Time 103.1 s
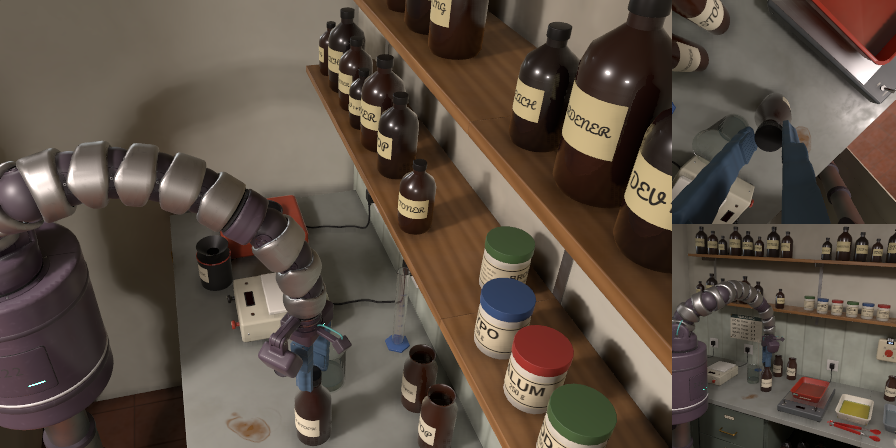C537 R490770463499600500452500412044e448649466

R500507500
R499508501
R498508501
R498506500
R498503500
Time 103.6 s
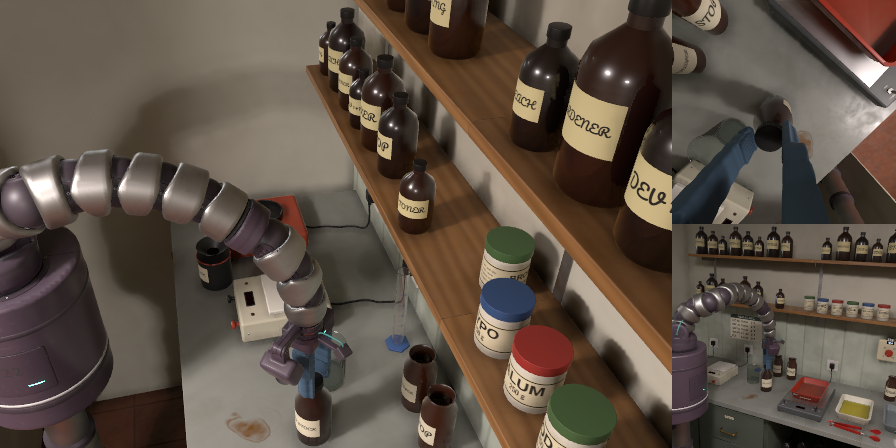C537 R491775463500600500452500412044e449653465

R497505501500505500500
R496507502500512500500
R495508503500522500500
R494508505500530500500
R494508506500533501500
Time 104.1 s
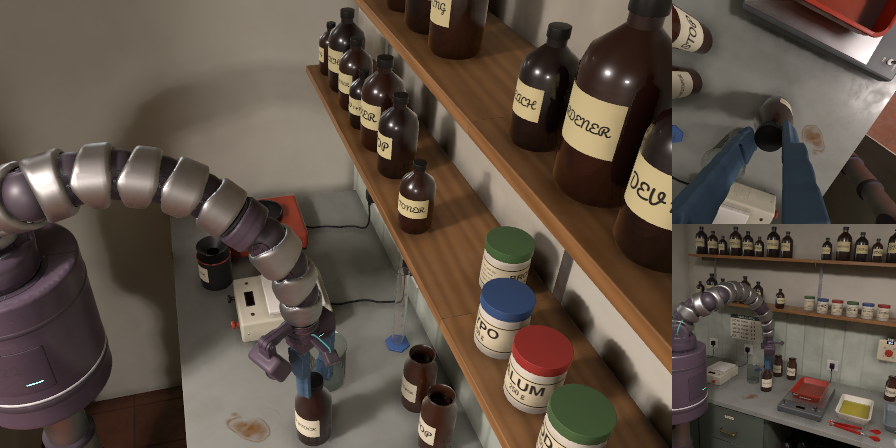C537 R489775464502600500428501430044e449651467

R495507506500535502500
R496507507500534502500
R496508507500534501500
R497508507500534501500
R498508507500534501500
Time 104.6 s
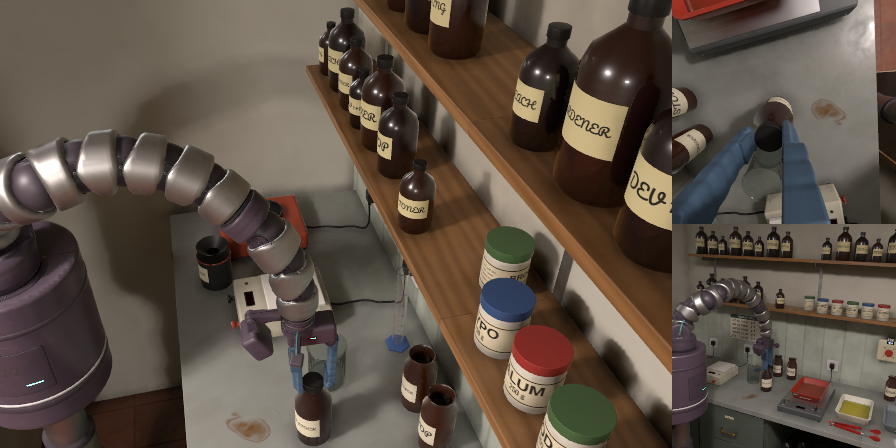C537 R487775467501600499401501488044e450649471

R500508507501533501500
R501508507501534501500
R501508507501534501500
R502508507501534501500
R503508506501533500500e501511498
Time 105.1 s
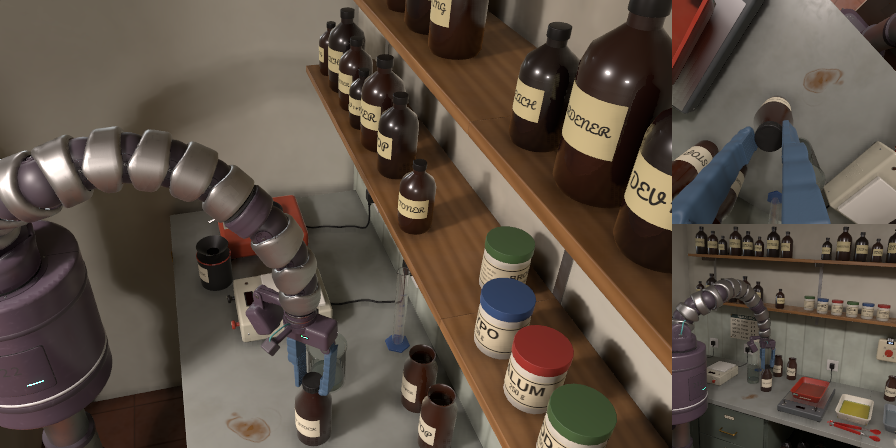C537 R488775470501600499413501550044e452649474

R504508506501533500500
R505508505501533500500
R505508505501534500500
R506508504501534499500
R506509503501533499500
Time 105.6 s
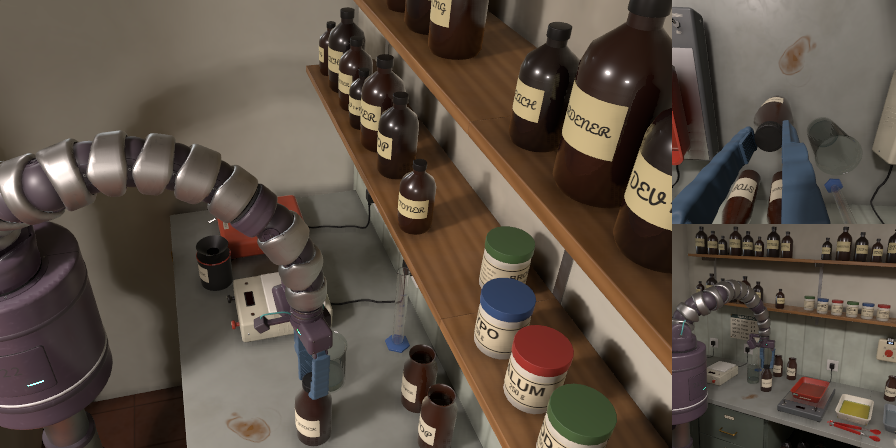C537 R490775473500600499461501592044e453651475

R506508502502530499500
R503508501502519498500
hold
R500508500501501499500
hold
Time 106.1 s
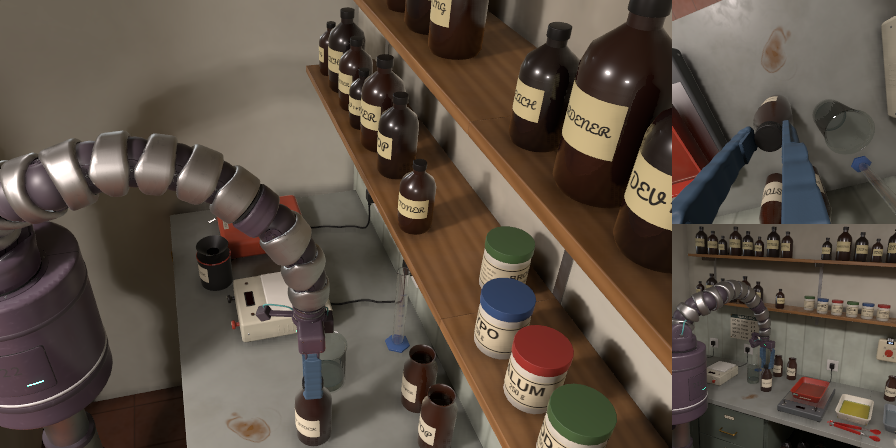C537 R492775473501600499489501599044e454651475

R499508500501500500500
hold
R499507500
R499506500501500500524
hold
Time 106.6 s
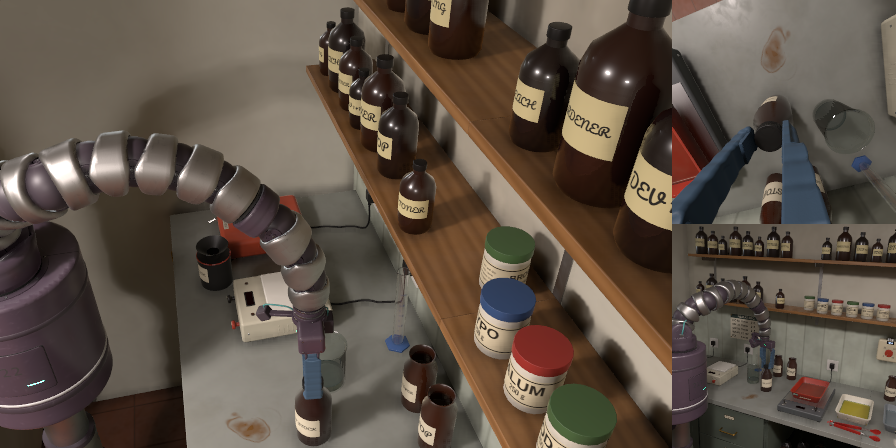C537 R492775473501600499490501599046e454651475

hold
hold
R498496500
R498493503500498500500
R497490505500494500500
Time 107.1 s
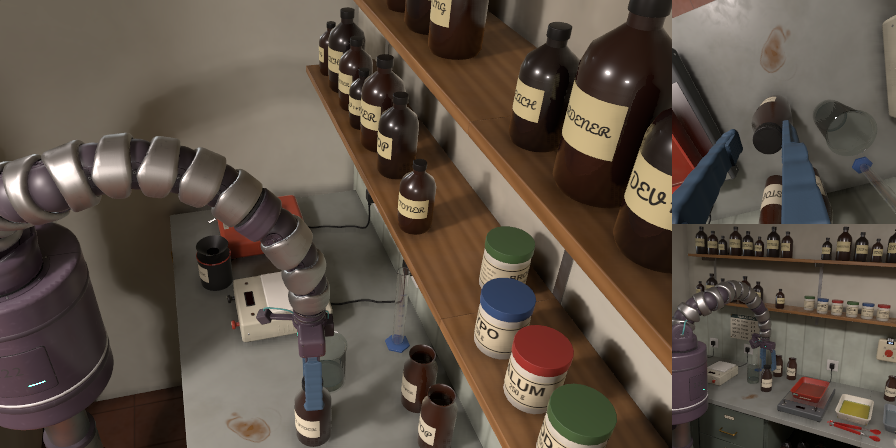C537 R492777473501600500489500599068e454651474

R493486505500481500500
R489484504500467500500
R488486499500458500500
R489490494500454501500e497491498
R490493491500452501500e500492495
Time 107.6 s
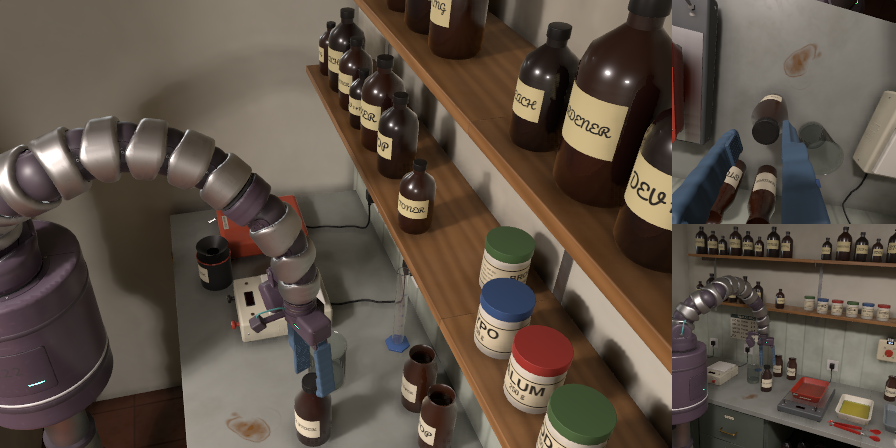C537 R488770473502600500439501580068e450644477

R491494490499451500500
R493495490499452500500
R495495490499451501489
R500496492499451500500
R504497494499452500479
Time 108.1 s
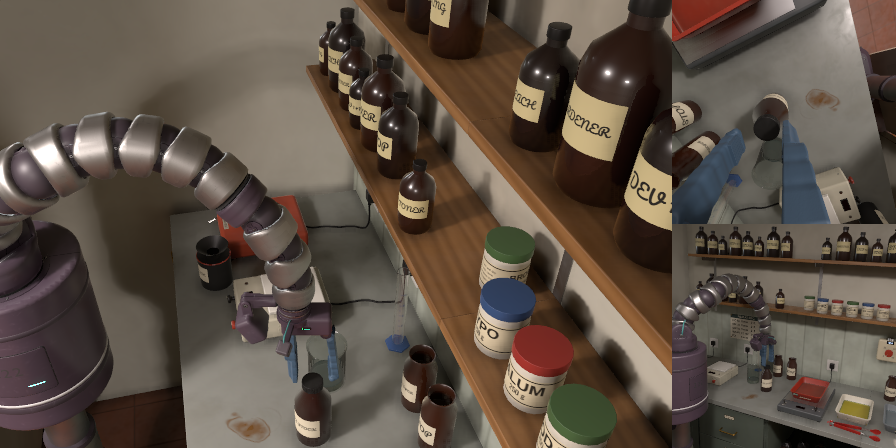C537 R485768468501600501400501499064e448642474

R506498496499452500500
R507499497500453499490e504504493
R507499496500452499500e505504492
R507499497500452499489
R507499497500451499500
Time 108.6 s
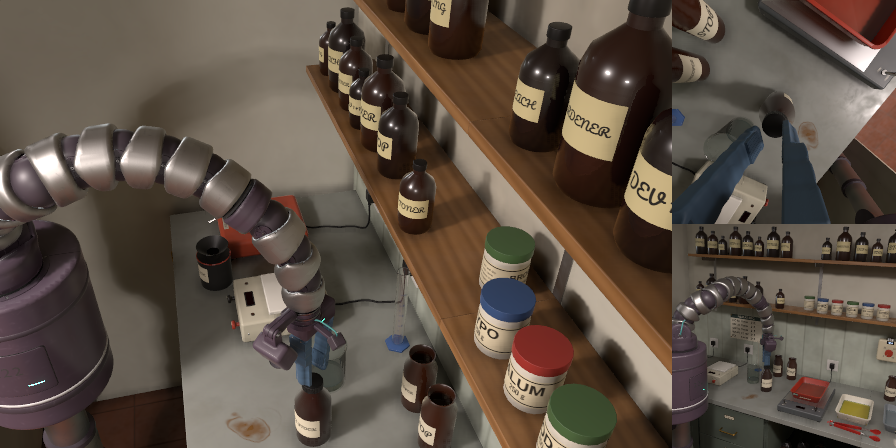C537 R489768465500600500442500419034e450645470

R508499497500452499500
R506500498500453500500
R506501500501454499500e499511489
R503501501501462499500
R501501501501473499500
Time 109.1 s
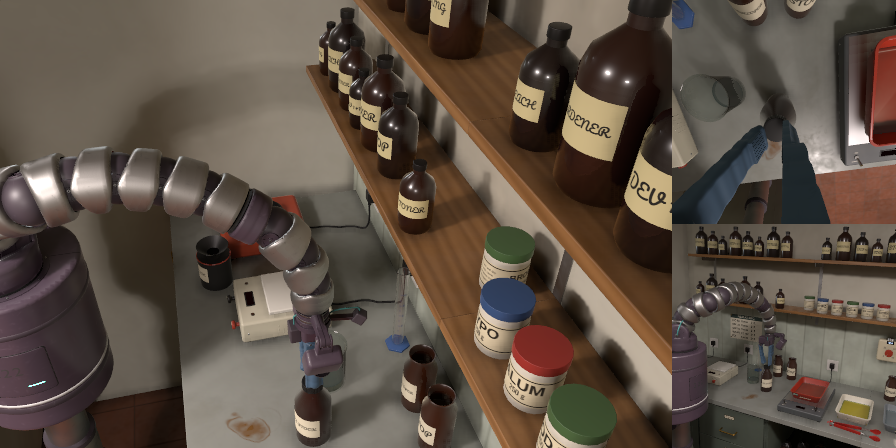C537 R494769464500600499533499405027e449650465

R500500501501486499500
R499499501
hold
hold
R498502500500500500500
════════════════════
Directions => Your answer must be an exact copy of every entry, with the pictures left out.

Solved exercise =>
Time 103.1 s
C537 R490770463499600500452500412044e448649466

R500507500
R499508501
R498508501
R498506500
R498503500
Time 103.6 s
C537 R491775463500600500452500412044e449653465

R497505501500505500500
R496507502500512500500
R495508503500522500500
R494508505500530500500
R494508506500533501500
Time 104.1 s
C537 R489775464502600500428501430044e449651467

R495507506500535502500
R496507507500534502500
R496508507500534501500
R497508507500534501500
R498508507500534501500
Time 104.6 s
C537 R487775467501600499401501488044e450649471

R500508507501533501500
R501508507501534501500
R501508507501534501500
R502508507501534501500
R503508506501533500500e501511498
Time 105.1 s
C537 R488775470501600499413501550044e452649474

R504508506501533500500
R505508505501533500500
R505508505501534500500
R506508504501534499500
R506509503501533499500
Time 105.6 s
C537 R490775473500600499461501592044e453651475

R506508502502530499500
R503508501502519498500
hold
R500508500501501499500
hold
Time 106.1 s
C537 R492775473501600499489501599044e454651475

R499508500501500500500
hold
R499507500
R499506500501500500524
hold
Time 106.6 s
C537 R492775473501600499490501599046e454651475

hold
hold
R498496500
R498493503500498500500
R497490505500494500500
Time 107.1 s
C537 R492777473501600500489500599068e454651474

R493486505500481500500
R489484504500467500500
R488486499500458500500
R489490494500454501500e497491498
R490493491500452501500e500492495
Time 107.6 s
C537 R488770473502600500439501580068e450644477

R491494490499451500500
R493495490499452500500
R495495490499451501489
R500496492499451500500
R504497494499452500479
Time 108.1 s
C537 R485768468501600501400501499064e448642474

R506498496499452500500
R507499497500453499490e504504493
R507499496500452499500e505504492
R507499497500452499489
R507499497500451499500
Time 108.6 s
C537 R489768465500600500442500419034e450645470

R508499497500452499500
R506500498500453500500
R506501500501454499500e499511489
R503501501501462499500
R501501501501473499500
Time 109.1 s
C537 R494769464500600499533499405027e449650465

R500500501501486499500
R499499501
hold
hold
R498502500500500500500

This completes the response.